Ротх последовал за ним и увидел, что трое полицейских стоят с опущенными пистолетами перед разрезанной стальной дверью внушительной холодильной камеры.
– Господи, – произнес Хирш, первым войдя внутрь.
– На сколько там внутри хватает воздуха? – спросил один из спецназовцев, но его вопрос остался без ответа.
– Ничего не трогать, – услышал Ротх голос, когда попытался заглянуть внутрь камеры.
Он видел только красное – кровь. И еще красное. И еще больше крови.
Самым страшным было перемазанное лицо Неле, словно она опустила голову в ванну, заполненную кровью, и, закрыв глаза, молилась о вечном покое. Вместе с двумя другими трупами – один с расколотым черепом, другой с перерезанной глоткой – все трое представляли собой сюрреалистичный натюрморт.
Ротх закашлялся, и его непременно стошнило бы, если бы не проблеск. Белый проблеск, который отвлек его настолько, что он даже забыл о позывах к рвоте.
Белый проблеск… в глазах Неле.
– Она жива, – услышал он чей-то голос и лишь намного позже – когда уже сам находился в холодильной камере и, стоя на коленях рядом с Неле, нащупывал ее пульс под крики мужчин, что он уничтожает улики и следы на месте преступления, – осознал, что это он произнес те слова. – Она жива.
Он повторял это снова и снова, пока Неле не открыла рот – не в состоянии говорить, обессиленная и полуживая после многих часов, на протяжении которых кислорода в камере становилось все меньше и меньше. Но Ротху не нужно было слышать, что она говорила. Он мог прочесть это по ее губам; а не сумей она пошевелить и губами, он понял бы ее мысли. Мать в такой ситуации могла задать один-единственный вопрос.

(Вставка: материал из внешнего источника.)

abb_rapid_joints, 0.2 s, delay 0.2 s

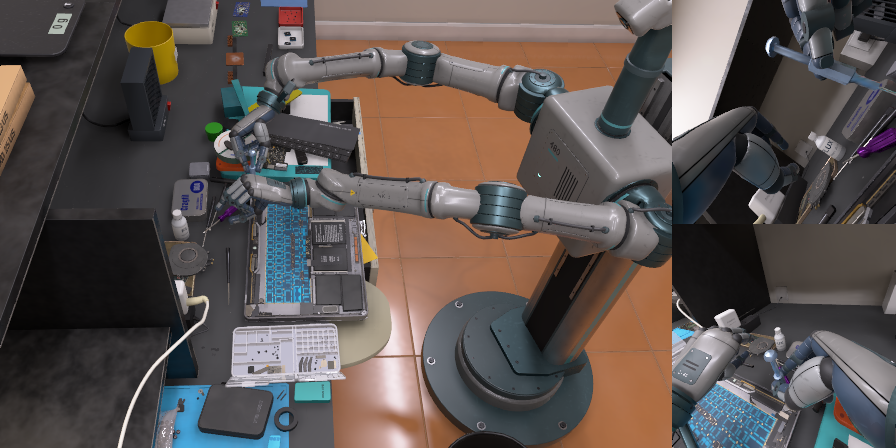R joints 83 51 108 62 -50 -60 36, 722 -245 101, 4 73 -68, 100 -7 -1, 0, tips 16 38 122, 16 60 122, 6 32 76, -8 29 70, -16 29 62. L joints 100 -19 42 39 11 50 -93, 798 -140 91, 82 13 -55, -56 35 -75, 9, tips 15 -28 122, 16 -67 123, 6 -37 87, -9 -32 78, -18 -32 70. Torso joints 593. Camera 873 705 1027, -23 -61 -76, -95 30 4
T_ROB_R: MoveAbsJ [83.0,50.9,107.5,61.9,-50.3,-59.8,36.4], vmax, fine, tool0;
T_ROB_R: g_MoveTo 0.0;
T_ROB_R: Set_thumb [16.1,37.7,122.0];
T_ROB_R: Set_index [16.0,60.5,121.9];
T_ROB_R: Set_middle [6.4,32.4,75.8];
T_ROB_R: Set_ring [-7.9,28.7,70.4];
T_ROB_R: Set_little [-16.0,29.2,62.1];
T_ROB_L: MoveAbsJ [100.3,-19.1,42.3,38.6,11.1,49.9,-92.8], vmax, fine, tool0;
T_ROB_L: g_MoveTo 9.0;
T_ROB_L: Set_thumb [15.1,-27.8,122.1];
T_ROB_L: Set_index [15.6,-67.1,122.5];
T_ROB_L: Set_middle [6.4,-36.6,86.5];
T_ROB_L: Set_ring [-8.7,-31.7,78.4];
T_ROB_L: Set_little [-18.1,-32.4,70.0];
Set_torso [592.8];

– Где мой ребенок? – спросила она его, и откуда-то издалека, из другого мира по ту сторону камеры, полицейский позвал комиссара Хирша и сказал:
– О боже. Подойдите сюда. Вы должны на это взглянуть!
Глава 76
Неле.
Два дня спустя
Наступала зима. В этом не могло быть сомнений. Здесь наверху, в бывшей курилке главного здания Парк-клиники, которая сейчас использовалась как комната отдыха для пациентов, уже можно было заметить ее предвестников. Панорамные окна в пол открывали вид с шестого этажа на парк санатория, который еще десять лет назад был обычной психиатрической лечебницей, но под руководством нестандартного главврача превратился в полноценную авторитетную частную клинику.

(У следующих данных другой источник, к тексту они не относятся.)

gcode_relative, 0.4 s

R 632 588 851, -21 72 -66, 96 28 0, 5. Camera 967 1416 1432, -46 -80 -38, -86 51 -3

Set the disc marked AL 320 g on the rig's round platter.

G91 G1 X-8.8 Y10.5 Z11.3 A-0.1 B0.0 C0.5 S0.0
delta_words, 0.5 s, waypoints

Голые ветви дубов и лип гнулись на ветру; трава на лужайке, где еще на прошлой неделе под осенним солнцем грелись пациенты и их родственники, казалась серой и жесткой. Можно было без труда представить на ней снег, который скоро повалит из грязных облаков и сменит нескончаемую морось.
Неле бросало в холод, когда она представляла, что ее похитили бы в такую холодную мерзопакостную погоду. А потом бросало в дрожь при мысли, чего еще она избежала. Благодаря женщине, которая сидела напротив в кресле-каталке и грела руки о кружку с кофе. С двумя ложками сахара, но без молока.

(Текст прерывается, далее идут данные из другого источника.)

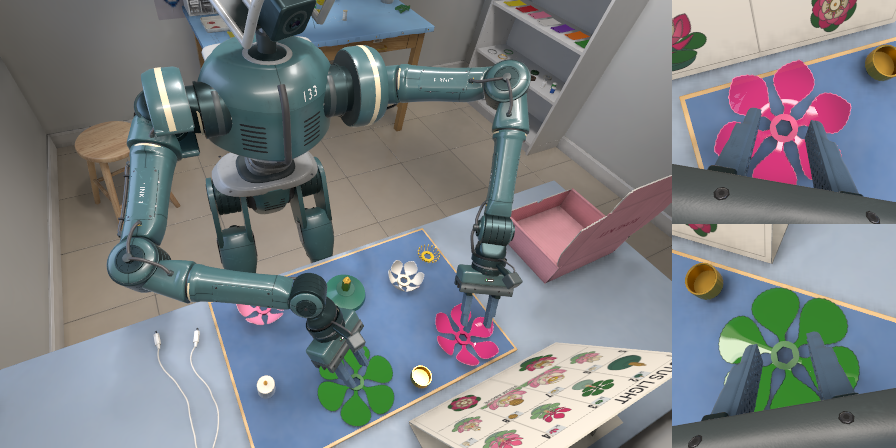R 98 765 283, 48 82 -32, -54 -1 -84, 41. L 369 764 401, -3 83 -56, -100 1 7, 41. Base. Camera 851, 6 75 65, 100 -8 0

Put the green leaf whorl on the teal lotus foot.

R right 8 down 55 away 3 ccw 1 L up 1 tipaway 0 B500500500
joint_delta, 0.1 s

Молоко они обе еще не скоро начнут пить.
– Правда, уже лучше? – спросила Неле, и Фели кивнула.
Ее голова была еще перевязана – неудивительно, учитывая травму, которую нанес ей Франц. Врачи сказали, что удар металлическим прутом был не очень сильным, якобы без намерения убить, но привел к сотрясению мозга и трещине в черепной коробке. Полицейские, найдя психотерапевта в шахте заброшенного мясокомбината, сначала решили, что она мертва.
Вероятно, Фели и умерла бы там внизу, где ее бросил Франц, если бы Хирш со своими людьми вовремя ее не обнаружил.